Définition de la douleur

La douleur est la sensation ressentie par un organisme dont le système nerveux détecte un stimulus nociceptif (stimulus nocif capable de provoquer un dommage tissulaire). Habituellement, elle correspond à un signal d’alarme de l’organisme pour signaler une atteinte à son intégrité physique.
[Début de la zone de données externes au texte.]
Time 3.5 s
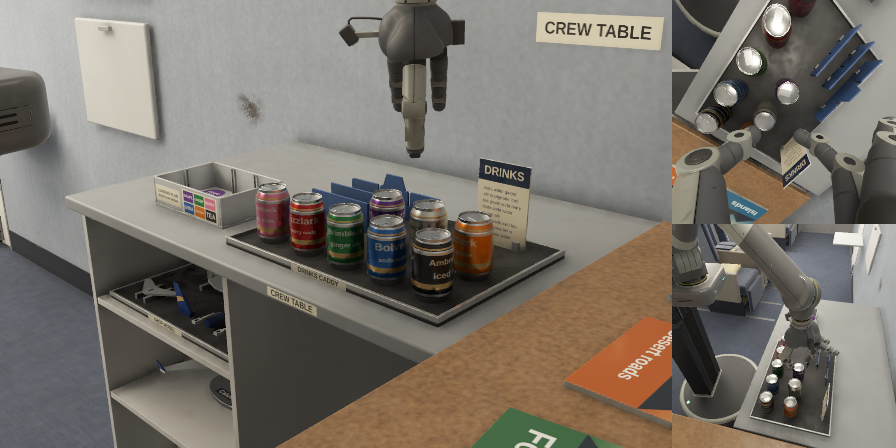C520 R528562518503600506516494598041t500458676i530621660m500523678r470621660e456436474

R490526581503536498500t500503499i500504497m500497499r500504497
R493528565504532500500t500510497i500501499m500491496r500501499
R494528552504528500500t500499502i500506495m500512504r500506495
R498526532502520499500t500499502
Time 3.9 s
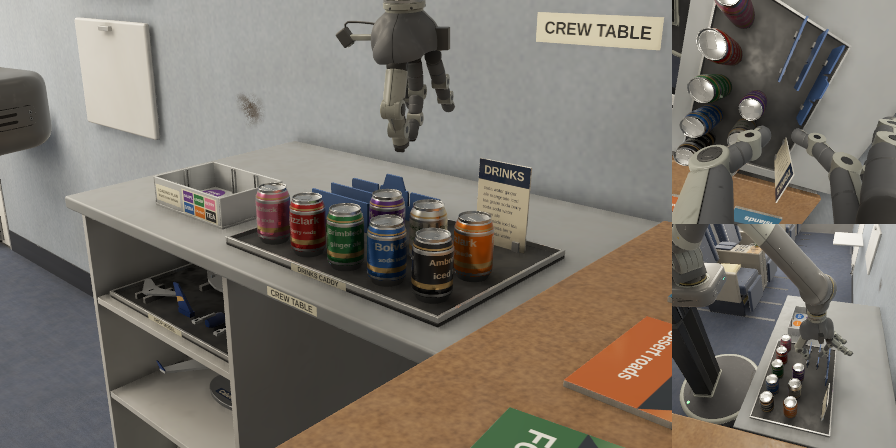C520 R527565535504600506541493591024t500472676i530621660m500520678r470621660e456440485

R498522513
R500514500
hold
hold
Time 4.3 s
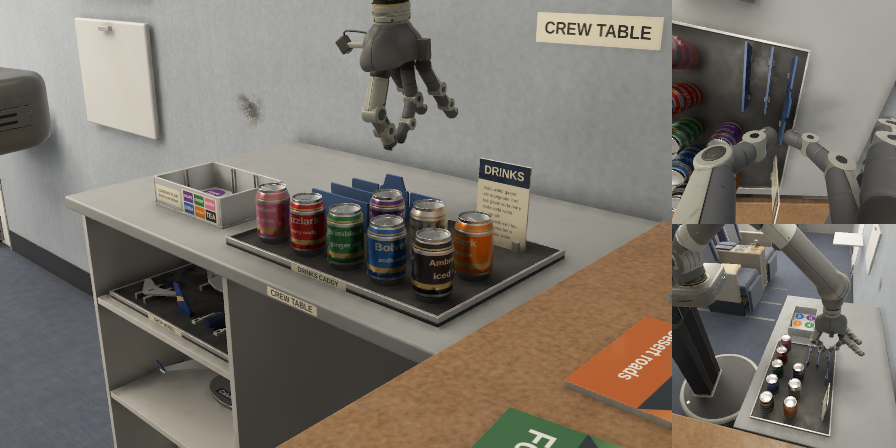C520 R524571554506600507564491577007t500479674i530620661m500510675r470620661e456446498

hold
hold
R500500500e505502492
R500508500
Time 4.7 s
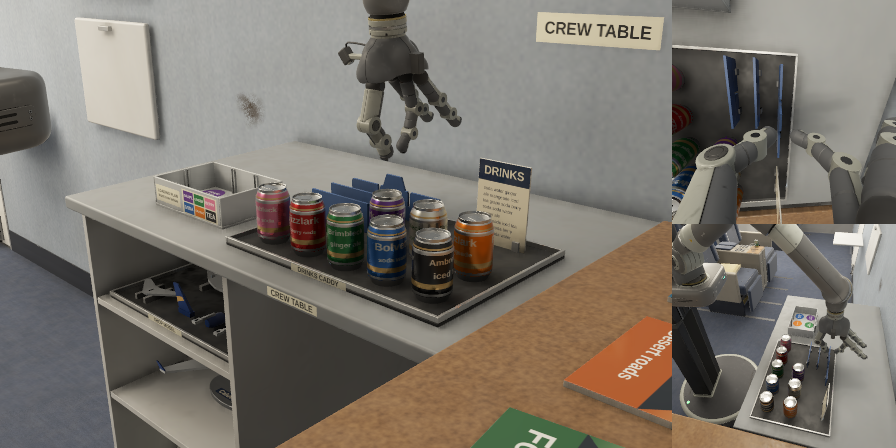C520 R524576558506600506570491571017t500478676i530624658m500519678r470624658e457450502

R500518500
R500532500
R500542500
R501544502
Cette sensation extrêmement désagréable, voire insupportable, peut provoquer un mouvement réflexe de retrait ou un changement de position du corps. La douleur peut être provoquée par un traumatisme (brûlure, plaie, choc…), une maladie ou un dysfonctionnement du système nerveux responsable de sa transmission.

Types de douleurs

  • La douleur inflammatoire est plus importante le soir et en début de nuit lorsque le taux sanguin de cortisol naturel est au plus bas. Elle diminue ou disparaît après échauffement et à l’effort.
  • La douleur mécanique est constante, ne diminue pas, voire s’accentue à l’effort. Elle diminue lorsque la mobilisation s’arrête.
  • La douleur musculaire est présente à l’effort. L’arrêt de l’effort physique ou la baisse de son intensité fait diminuer ou disparaître la douleur. Elle est présente également au repos, lorsque les muscles sont « froids ».

Évaluer la douleur

De par sa nature très subjective, la douleur ne peut se quantifier correctement – du moins pas universellement. Son évaluation reste indispensable pour orienter le choix du soin. C’est pourquoi on utilise souvent une échelle de 1 à 10; un représentant une très faible sensation et dix étant l’équivalent d’exposer la peau à un feu ardent.

C’est important pour un thérapeute de comprendre l’histoire de la douleur, les accidents subies par le client, les chirurgies et les traitements antérieurs.

 

 

Caractériser la douleur

  • La douleur aiguë :  symptôme, sensation déclenchée par le système nerveux pour alerter l’ensemble de l’organisme et évoluant depuis moins de trois mois;
  • La douleur chronique : présente depuis plus de trois mois, la douleur qui persiste aux traitements usuels est dite chronique.

Soulager la douleur

On sait tous qu’un bon massage peut faire un bien fou, car il agit sur la douleur et les muscles endoloris ou gonflés. Il améliore la circulation sanguine, la flexibilité des articulations et les mouvements. Son efficacité a de plus été prouvée pour les douleurs chroniques du dos, pour soulager les migraines et aussi les inconforts causés par le cancer.

Parmi les différentes techniques agissant sur la douleur, on retrouve la kinésithérapie et l’orthothé­rapie, leur but étant d’améliorer la posture. Ces différentes techniques ainsi que les soins de massothérapie plus conventionnels ne remplacent pas les médicaments, mais elles sont un excellent complément « naturel » au traitement des douleurs chroniques.